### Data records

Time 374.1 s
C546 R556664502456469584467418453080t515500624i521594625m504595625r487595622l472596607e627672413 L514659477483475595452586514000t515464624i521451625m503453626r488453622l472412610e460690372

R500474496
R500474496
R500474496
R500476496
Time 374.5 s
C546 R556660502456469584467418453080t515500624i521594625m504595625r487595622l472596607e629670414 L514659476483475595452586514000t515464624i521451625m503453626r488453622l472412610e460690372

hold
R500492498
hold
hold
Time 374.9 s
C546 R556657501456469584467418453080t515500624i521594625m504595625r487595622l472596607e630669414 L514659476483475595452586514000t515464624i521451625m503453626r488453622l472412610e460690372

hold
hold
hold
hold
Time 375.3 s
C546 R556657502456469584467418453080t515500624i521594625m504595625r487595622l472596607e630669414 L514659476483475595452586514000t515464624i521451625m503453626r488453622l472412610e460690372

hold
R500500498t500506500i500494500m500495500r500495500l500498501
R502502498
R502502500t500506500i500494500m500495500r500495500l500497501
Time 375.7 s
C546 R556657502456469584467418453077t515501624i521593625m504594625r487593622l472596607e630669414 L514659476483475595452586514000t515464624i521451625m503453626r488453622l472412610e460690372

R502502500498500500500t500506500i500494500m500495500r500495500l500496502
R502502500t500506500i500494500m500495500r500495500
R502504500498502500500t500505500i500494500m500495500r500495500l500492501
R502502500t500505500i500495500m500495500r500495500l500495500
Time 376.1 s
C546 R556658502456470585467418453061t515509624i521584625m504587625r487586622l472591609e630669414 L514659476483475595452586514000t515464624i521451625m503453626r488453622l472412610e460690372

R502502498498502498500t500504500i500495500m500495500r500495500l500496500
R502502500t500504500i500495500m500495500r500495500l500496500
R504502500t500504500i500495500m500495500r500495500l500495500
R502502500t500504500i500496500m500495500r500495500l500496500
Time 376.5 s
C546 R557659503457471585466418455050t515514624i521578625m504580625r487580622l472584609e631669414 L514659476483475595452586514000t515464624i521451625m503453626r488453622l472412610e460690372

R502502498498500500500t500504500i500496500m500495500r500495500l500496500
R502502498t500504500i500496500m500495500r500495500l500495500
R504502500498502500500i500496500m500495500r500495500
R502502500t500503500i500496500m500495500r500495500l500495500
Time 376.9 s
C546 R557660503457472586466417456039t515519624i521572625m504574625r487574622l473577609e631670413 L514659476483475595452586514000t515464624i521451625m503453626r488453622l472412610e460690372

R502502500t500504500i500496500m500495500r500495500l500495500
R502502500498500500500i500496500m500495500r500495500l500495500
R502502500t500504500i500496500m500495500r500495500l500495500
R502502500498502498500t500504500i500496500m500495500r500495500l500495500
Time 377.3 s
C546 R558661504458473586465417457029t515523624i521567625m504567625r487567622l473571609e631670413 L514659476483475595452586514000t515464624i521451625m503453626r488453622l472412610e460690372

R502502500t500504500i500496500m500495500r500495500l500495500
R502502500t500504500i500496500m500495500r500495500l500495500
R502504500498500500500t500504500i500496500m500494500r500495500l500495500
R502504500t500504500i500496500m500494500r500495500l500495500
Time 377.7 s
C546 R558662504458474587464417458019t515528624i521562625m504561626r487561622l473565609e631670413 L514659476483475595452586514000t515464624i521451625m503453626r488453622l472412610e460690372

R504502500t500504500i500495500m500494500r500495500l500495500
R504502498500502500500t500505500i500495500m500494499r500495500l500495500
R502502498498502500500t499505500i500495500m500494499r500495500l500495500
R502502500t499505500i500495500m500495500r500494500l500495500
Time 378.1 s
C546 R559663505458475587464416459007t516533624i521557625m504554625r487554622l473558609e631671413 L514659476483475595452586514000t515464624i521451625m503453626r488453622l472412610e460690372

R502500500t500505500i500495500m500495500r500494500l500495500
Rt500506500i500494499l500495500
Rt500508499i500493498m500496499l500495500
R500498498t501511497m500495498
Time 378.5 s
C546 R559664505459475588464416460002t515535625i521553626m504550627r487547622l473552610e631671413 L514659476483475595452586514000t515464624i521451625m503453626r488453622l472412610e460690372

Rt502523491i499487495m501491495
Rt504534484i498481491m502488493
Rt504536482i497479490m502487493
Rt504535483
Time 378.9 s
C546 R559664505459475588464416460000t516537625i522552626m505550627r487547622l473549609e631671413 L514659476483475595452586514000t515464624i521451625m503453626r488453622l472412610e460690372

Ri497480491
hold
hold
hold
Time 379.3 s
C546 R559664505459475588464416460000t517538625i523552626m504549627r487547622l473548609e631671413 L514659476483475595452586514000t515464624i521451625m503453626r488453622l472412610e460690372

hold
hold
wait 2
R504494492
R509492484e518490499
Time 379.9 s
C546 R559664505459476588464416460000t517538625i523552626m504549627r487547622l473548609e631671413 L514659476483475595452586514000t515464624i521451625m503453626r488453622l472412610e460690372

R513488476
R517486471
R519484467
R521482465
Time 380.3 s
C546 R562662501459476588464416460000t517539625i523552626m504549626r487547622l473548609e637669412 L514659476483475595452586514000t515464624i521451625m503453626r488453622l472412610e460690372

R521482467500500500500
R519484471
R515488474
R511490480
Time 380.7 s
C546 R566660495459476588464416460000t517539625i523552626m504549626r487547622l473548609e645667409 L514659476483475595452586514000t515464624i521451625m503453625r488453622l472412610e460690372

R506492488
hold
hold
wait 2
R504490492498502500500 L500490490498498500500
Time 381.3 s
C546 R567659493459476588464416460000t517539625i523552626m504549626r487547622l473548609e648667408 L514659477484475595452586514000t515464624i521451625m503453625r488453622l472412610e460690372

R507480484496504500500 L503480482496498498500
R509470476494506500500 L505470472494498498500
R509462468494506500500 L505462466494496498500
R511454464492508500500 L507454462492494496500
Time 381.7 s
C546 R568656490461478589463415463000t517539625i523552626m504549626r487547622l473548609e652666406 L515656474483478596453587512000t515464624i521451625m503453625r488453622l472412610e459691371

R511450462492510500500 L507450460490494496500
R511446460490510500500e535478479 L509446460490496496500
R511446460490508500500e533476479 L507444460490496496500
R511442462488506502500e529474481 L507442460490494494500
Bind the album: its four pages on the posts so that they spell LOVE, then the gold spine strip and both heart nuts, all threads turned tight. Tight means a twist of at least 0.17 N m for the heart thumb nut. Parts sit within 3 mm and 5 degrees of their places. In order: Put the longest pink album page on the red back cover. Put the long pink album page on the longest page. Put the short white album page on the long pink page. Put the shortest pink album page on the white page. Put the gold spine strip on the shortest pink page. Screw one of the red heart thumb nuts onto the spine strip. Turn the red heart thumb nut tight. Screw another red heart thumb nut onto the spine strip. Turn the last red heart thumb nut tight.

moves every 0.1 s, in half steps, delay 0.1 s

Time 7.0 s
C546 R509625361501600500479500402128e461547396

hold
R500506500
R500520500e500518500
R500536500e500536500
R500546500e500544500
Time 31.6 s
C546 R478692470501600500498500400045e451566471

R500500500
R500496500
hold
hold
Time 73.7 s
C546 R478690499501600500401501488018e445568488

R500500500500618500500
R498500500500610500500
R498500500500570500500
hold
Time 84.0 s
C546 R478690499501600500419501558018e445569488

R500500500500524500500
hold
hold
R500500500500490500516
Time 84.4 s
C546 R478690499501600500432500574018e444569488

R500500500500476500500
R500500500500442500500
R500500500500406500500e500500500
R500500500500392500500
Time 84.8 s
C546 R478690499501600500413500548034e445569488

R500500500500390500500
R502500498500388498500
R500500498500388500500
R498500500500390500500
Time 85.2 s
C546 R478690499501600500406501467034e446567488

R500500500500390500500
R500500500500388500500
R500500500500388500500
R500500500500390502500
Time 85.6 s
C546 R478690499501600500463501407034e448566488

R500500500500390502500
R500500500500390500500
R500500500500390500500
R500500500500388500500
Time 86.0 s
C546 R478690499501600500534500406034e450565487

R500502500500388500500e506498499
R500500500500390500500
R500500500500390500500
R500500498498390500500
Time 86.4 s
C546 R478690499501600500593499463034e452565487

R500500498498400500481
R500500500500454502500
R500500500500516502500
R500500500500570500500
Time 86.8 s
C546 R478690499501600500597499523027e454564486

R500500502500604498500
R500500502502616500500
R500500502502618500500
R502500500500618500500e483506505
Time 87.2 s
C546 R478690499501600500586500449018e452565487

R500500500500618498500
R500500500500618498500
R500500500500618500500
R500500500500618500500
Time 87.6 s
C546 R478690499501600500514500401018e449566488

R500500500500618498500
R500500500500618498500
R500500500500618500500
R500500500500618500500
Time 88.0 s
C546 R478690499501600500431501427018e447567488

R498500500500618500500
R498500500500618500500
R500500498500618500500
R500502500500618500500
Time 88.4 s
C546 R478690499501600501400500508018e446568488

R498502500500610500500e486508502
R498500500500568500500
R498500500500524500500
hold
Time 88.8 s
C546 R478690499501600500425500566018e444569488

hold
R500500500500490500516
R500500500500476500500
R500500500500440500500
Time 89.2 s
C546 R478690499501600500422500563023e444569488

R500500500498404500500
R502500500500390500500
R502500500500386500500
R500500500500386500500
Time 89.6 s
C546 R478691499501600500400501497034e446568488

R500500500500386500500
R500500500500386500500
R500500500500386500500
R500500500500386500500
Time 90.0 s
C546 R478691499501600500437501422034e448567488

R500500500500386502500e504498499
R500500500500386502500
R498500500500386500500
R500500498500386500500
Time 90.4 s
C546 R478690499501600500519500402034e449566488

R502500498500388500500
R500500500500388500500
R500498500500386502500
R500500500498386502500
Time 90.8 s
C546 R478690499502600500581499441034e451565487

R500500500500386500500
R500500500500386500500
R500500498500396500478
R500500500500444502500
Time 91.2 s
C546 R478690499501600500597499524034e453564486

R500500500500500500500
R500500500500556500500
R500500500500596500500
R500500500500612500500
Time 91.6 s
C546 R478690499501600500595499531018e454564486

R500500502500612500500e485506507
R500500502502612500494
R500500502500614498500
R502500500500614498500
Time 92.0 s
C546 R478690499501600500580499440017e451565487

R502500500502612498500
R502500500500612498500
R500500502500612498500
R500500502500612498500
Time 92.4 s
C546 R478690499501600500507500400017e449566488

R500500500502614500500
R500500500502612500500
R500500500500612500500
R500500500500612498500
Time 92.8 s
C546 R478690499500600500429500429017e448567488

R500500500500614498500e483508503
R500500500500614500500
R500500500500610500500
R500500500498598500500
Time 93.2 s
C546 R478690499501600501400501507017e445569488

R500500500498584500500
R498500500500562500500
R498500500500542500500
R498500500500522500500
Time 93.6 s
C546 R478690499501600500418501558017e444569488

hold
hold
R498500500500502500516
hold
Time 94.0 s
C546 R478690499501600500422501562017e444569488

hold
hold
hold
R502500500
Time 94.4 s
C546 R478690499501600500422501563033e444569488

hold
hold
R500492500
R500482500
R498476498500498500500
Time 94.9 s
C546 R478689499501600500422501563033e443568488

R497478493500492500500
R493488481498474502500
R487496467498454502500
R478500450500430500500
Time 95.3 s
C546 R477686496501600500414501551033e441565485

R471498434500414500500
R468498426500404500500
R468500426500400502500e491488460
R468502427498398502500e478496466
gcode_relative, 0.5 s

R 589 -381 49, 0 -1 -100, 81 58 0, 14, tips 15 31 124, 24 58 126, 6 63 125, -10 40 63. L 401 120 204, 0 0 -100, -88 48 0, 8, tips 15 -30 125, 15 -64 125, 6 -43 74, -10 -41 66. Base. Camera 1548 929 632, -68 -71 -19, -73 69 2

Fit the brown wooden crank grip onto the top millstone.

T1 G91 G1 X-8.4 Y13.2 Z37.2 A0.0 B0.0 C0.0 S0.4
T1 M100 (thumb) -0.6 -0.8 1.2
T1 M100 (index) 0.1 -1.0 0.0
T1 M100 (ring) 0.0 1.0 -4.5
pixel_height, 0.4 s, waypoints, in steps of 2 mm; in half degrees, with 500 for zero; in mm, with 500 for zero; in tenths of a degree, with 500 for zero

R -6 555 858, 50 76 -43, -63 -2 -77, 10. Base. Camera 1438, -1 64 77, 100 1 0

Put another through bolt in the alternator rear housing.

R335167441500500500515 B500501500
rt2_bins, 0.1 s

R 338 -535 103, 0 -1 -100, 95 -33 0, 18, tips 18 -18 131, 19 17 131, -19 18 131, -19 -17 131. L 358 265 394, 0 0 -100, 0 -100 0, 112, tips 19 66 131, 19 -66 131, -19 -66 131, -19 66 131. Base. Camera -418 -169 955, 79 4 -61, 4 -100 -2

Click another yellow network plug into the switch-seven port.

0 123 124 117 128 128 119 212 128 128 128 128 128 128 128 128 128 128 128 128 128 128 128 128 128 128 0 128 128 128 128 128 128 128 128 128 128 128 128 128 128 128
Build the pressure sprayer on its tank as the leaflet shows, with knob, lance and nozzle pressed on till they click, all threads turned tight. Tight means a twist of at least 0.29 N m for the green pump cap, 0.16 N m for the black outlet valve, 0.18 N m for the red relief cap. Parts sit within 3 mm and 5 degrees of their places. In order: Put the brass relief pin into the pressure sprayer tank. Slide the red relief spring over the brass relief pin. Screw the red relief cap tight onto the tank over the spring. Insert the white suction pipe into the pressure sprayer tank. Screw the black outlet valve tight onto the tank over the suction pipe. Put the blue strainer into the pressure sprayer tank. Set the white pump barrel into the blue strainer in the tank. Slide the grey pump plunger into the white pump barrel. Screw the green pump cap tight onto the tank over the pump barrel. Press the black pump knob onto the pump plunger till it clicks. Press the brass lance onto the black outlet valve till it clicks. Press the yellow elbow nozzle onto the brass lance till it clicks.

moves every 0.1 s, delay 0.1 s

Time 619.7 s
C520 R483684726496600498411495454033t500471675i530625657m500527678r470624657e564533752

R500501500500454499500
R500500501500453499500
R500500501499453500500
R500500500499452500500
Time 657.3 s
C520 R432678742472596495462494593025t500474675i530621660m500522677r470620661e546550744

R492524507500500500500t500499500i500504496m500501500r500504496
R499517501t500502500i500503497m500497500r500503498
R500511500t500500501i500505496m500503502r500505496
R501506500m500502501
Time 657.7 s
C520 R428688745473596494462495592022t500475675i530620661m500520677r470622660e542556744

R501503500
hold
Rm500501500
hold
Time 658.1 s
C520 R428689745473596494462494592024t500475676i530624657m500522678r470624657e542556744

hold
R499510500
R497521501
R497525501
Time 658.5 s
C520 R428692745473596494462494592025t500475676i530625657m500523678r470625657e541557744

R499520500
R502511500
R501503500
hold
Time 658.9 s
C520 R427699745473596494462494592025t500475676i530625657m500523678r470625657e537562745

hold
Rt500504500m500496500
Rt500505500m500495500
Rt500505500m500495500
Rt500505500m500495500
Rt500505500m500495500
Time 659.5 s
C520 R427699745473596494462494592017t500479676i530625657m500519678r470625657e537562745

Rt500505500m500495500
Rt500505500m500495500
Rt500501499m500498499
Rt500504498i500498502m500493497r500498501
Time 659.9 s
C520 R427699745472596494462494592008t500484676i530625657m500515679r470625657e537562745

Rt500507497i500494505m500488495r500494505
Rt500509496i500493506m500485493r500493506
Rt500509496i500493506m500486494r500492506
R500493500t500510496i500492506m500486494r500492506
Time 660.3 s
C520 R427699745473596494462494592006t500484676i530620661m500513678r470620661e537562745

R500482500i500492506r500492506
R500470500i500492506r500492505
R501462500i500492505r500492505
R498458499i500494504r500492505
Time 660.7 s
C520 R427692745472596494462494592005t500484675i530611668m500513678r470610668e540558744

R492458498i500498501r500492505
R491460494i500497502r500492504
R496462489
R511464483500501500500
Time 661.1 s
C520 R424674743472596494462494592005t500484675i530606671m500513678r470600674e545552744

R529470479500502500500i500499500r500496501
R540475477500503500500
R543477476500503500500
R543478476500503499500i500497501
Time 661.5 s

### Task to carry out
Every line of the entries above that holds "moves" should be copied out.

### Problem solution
moves every 0.1 s, in half steps, delay 0.1 s
moves every 0.1 s, delay 0.1 s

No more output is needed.